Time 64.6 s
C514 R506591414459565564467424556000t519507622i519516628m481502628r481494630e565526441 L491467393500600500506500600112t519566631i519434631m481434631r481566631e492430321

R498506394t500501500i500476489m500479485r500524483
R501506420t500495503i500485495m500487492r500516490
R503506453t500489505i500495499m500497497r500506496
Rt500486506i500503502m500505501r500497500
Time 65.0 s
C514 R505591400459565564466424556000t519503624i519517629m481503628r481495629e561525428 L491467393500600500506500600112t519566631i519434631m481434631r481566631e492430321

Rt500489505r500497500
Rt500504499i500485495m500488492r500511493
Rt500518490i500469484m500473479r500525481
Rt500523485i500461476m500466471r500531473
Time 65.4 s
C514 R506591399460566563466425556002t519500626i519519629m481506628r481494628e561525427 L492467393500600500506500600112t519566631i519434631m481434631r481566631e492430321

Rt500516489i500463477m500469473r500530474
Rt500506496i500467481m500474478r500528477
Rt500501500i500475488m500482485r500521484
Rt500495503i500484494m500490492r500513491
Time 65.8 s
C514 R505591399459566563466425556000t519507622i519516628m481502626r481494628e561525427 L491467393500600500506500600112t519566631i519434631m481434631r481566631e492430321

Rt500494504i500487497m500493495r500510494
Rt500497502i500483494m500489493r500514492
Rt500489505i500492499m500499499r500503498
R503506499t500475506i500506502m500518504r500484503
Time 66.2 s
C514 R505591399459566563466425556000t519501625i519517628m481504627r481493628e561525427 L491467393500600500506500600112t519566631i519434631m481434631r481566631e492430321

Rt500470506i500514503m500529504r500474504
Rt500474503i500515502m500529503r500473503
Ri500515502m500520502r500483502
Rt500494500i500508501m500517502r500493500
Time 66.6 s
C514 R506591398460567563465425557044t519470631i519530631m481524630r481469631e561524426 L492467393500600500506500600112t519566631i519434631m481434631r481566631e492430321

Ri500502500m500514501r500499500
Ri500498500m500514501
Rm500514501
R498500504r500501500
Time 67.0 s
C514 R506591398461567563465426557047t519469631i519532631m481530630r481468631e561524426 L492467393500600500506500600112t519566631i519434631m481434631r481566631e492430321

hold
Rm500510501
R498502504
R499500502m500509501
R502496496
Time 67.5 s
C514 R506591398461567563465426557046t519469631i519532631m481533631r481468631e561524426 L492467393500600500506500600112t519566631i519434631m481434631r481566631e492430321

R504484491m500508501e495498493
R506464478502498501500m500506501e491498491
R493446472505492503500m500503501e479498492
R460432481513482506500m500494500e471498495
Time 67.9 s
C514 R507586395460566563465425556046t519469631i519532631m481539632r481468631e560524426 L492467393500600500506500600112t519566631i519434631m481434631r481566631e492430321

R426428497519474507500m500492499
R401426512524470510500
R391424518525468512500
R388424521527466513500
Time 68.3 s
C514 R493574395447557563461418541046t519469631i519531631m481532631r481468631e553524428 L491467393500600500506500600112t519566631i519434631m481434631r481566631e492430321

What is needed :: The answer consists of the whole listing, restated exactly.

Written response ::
Time 64.6 s
C514 R506591414459565564467424556000t519507622i519516628m481502628r481494630e565526441 L491467393500600500506500600112t519566631i519434631m481434631r481566631e492430321

R498506394t500501500i500476489m500479485r500524483
R501506420t500495503i500485495m500487492r500516490
R503506453t500489505i500495499m500497497r500506496
Rt500486506i500503502m500505501r500497500
Time 65.0 s
C514 R505591400459565564466424556000t519503624i519517629m481503628r481495629e561525428 L491467393500600500506500600112t519566631i519434631m481434631r481566631e492430321

Rt500489505r500497500
Rt500504499i500485495m500488492r500511493
Rt500518490i500469484m500473479r500525481
Rt500523485i500461476m500466471r500531473
Time 65.4 s
C514 R506591399460566563466425556002t519500626i519519629m481506628r481494628e561525427 L492467393500600500506500600112t519566631i519434631m481434631r481566631e492430321

Rt500516489i500463477m500469473r500530474
Rt500506496i500467481m500474478r500528477
Rt500501500i500475488m500482485r500521484
Rt500495503i500484494m500490492r500513491
Time 65.8 s
C514 R505591399459566563466425556000t519507622i519516628m481502626r481494628e561525427 L491467393500600500506500600112t519566631i519434631m481434631r481566631e492430321

Rt500494504i500487497m500493495r500510494
Rt500497502i500483494m500489493r500514492
Rt500489505i500492499m500499499r500503498
R503506499t500475506i500506502m500518504r500484503
Time 66.2 s
C514 R505591399459566563466425556000t519501625i519517628m481504627r481493628e561525427 L491467393500600500506500600112t519566631i519434631m481434631r481566631e492430321

Rt500470506i500514503m500529504r500474504
Rt500474503i500515502m500529503r500473503
Ri500515502m500520502r500483502
Rt500494500i500508501m500517502r500493500
Time 66.6 s
C514 R506591398460567563465425557044t519470631i519530631m481524630r481469631e561524426 L492467393500600500506500600112t519566631i519434631m481434631r481566631e492430321

Ri500502500m500514501r500499500
Ri500498500m500514501
Rm500514501
R498500504r500501500
Time 67.0 s
C514 R506591398461567563465426557047t519469631i519532631m481530630r481468631e561524426 L492467393500600500506500600112t519566631i519434631m481434631r481566631e492430321

hold
Rm500510501
R498502504
R499500502m500509501
R502496496
Time 67.5 s
C514 R506591398461567563465426557046t519469631i519532631m481533631r481468631e561524426 L492467393500600500506500600112t519566631i519434631m481434631r481566631e492430321

R504484491m500508501e495498493
R506464478502498501500m500506501e491498491
R493446472505492503500m500503501e479498492
R460432481513482506500m500494500e471498495
Time 67.9 s
C514 R507586395460566563465425556046t519469631i519532631m481539632r481468631e560524426 L492467393500600500506500600112t519566631i519434631m481434631r481566631e492430321

R426428497519474507500m500492499
R401426512524470510500
R391424518525468512500
R388424521527466513500
Time 68.3 s
C514 R493574395447557563461418541046t519469631i519531631m481532631r481468631e553524428 L491467393500600500506500600112t519566631i519434631m481434631r481566631e492430321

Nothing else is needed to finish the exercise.